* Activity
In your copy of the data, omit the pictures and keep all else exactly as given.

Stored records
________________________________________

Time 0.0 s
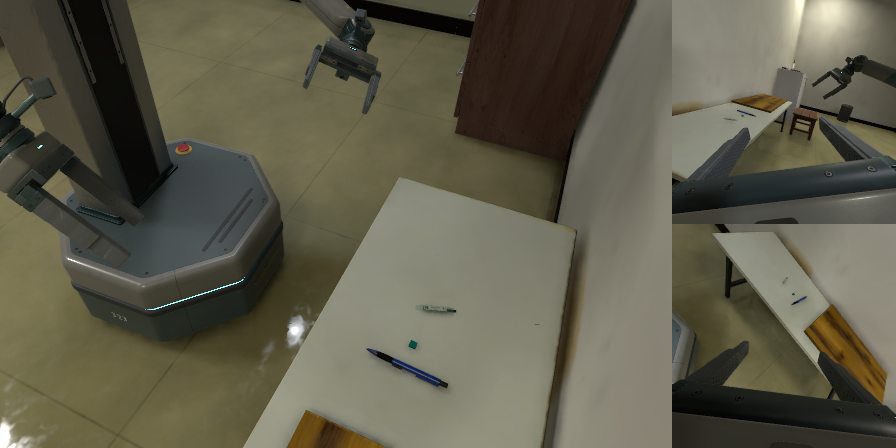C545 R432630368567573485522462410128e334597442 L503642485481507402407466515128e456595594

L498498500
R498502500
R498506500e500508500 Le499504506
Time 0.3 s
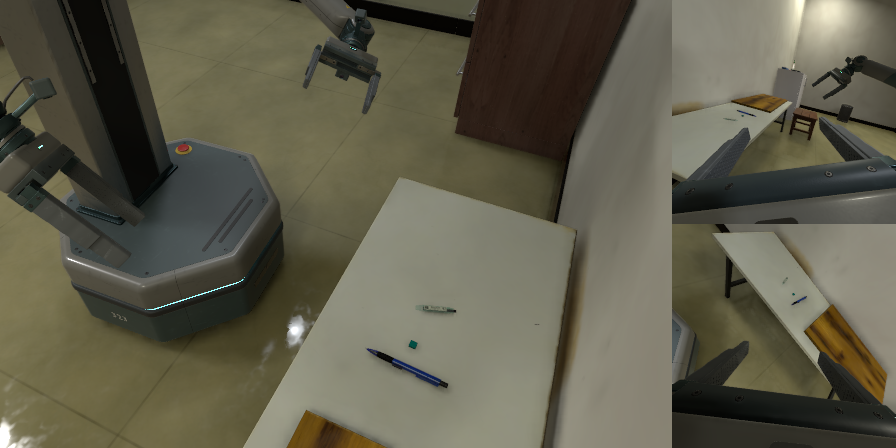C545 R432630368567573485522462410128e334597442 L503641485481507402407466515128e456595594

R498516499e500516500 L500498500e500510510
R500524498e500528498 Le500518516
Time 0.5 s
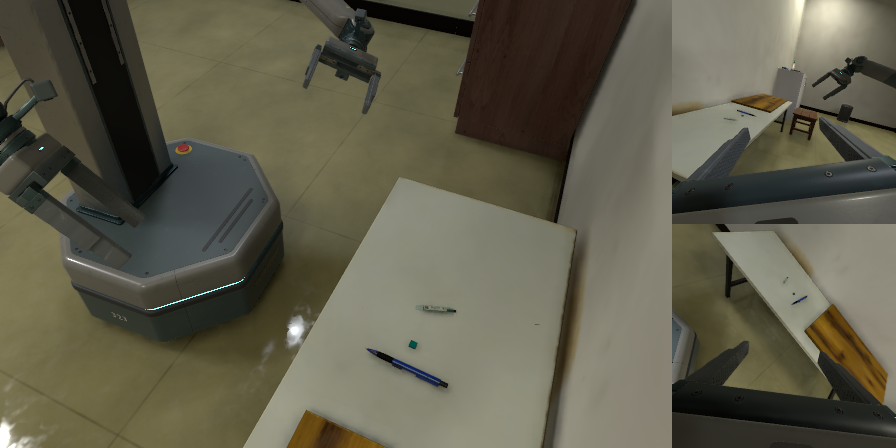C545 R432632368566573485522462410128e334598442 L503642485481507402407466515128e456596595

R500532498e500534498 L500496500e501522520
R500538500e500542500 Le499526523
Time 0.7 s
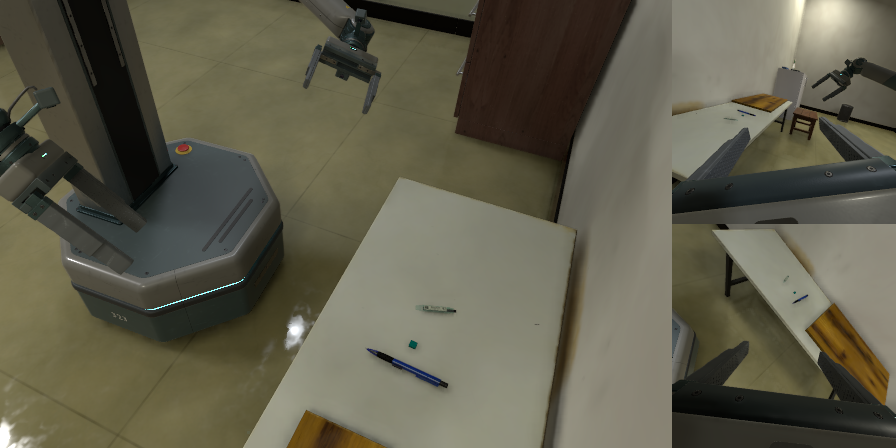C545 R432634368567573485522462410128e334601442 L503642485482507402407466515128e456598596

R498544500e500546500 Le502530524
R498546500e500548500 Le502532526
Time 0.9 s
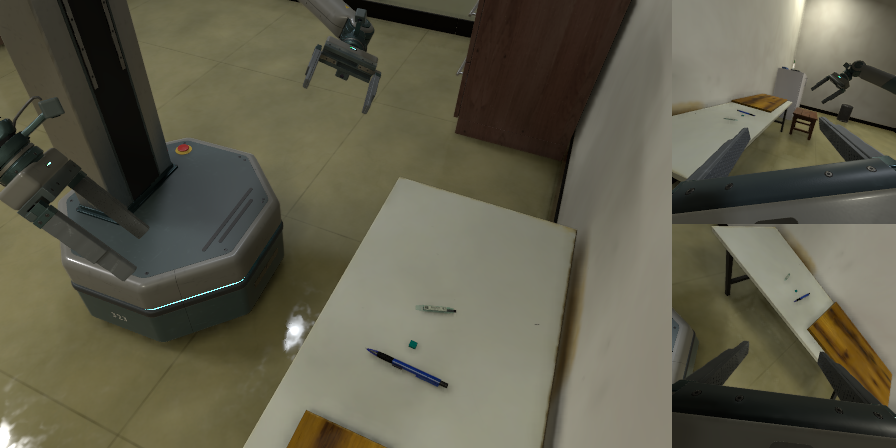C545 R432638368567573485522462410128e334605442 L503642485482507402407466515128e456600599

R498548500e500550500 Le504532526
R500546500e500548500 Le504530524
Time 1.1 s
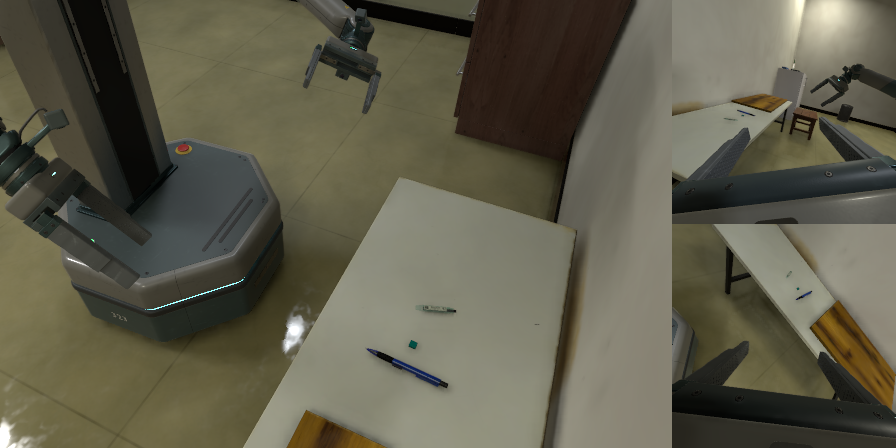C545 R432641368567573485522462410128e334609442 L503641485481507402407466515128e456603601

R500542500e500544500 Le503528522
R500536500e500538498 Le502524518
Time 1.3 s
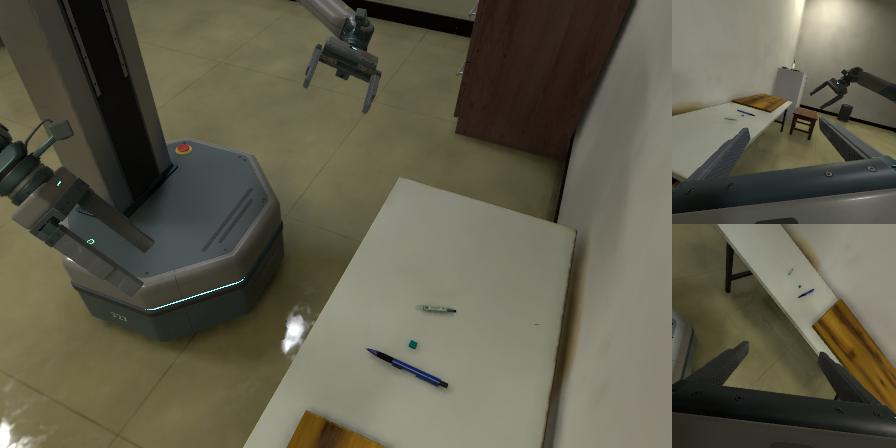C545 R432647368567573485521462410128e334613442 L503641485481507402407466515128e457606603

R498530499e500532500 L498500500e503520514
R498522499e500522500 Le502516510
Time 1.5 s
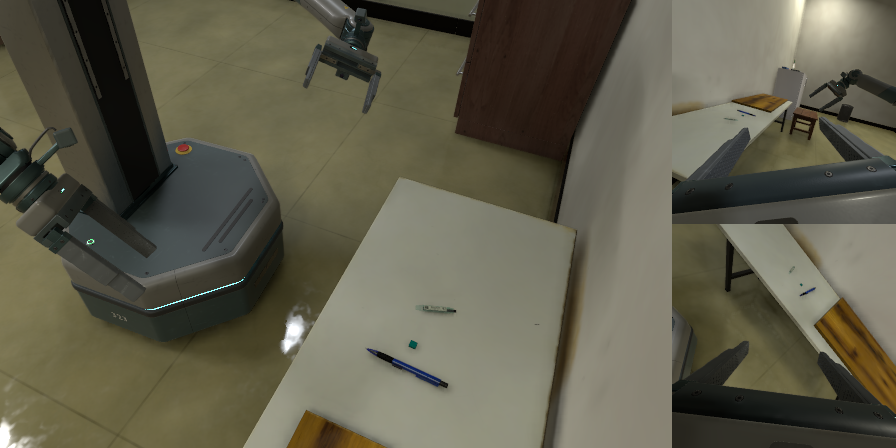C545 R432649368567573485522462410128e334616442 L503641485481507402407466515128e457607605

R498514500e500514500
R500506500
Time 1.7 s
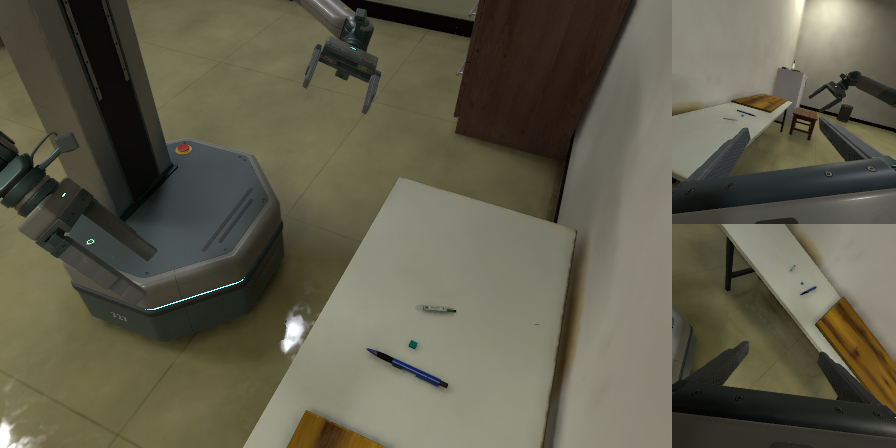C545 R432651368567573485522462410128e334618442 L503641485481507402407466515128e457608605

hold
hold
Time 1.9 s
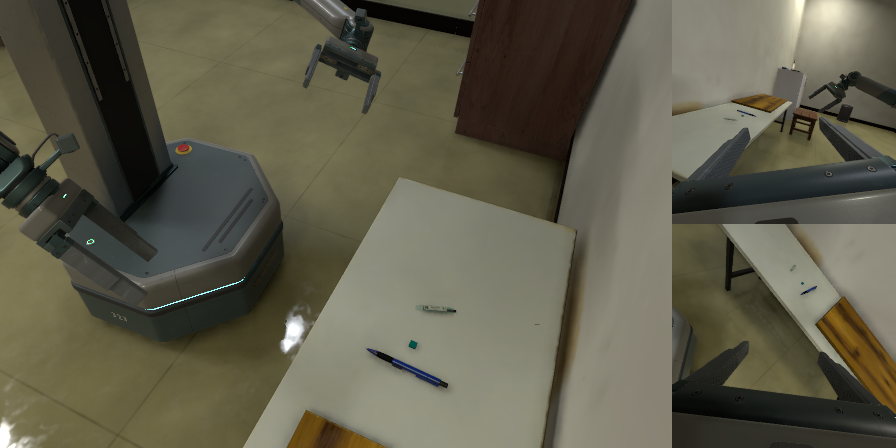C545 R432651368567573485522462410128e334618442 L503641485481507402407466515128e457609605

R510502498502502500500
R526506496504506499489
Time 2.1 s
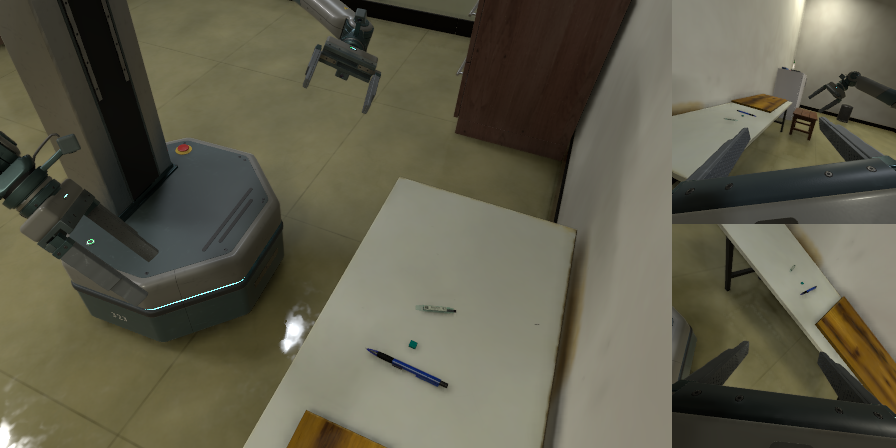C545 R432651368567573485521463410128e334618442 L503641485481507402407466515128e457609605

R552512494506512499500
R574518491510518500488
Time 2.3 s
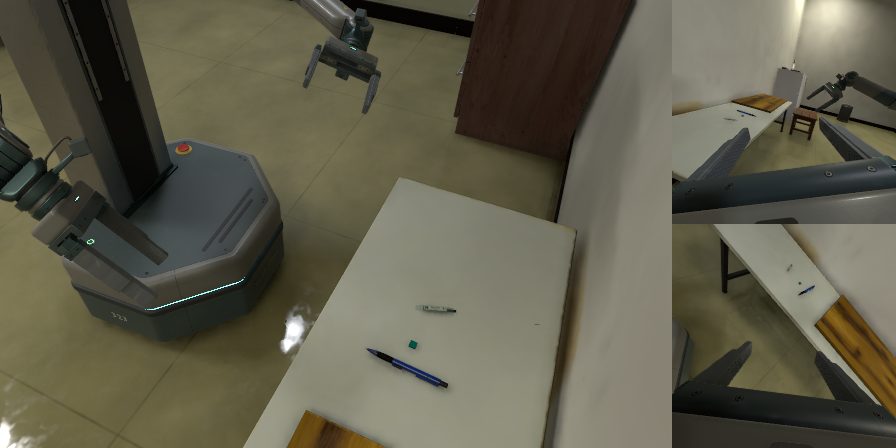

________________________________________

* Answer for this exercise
Time 0.0 s
C545 R432630368567573485522462410128e334597442 L503642485481507402407466515128e456595594

L498498500
R498502500
R498506500e500508500 Le499504506
Time 0.3 s
C545 R432630368567573485522462410128e334597442 L503641485481507402407466515128e456595594

R498516499e500516500 L500498500e500510510
R500524498e500528498 Le500518516
Time 0.5 s
C545 R432632368566573485522462410128e334598442 L503642485481507402407466515128e456596595

R500532498e500534498 L500496500e501522520
R500538500e500542500 Le499526523
Time 0.7 s
C545 R432634368567573485522462410128e334601442 L503642485482507402407466515128e456598596

R498544500e500546500 Le502530524
R498546500e500548500 Le502532526
Time 0.9 s
C545 R432638368567573485522462410128e334605442 L503642485482507402407466515128e456600599

R498548500e500550500 Le504532526
R500546500e500548500 Le504530524
Time 1.1 s
C545 R432641368567573485522462410128e334609442 L503641485481507402407466515128e456603601

R500542500e500544500 Le503528522
R500536500e500538498 Le502524518
Time 1.3 s
C545 R432647368567573485521462410128e334613442 L503641485481507402407466515128e457606603

R498530499e500532500 L498500500e503520514
R498522499e500522500 Le502516510
Time 1.5 s
C545 R432649368567573485522462410128e334616442 L503641485481507402407466515128e457607605

R498514500e500514500
R500506500
Time 1.7 s
C545 R432651368567573485522462410128e334618442 L503641485481507402407466515128e457608605

hold
hold
Time 1.9 s
C545 R432651368567573485522462410128e334618442 L503641485481507402407466515128e457609605

R510502498502502500500
R526506496504506499489
Time 2.1 s
C545 R432651368567573485521463410128e334618442 L503641485481507402407466515128e457609605

R552512494506512499500
R574518491510518500488
Time 2.3 s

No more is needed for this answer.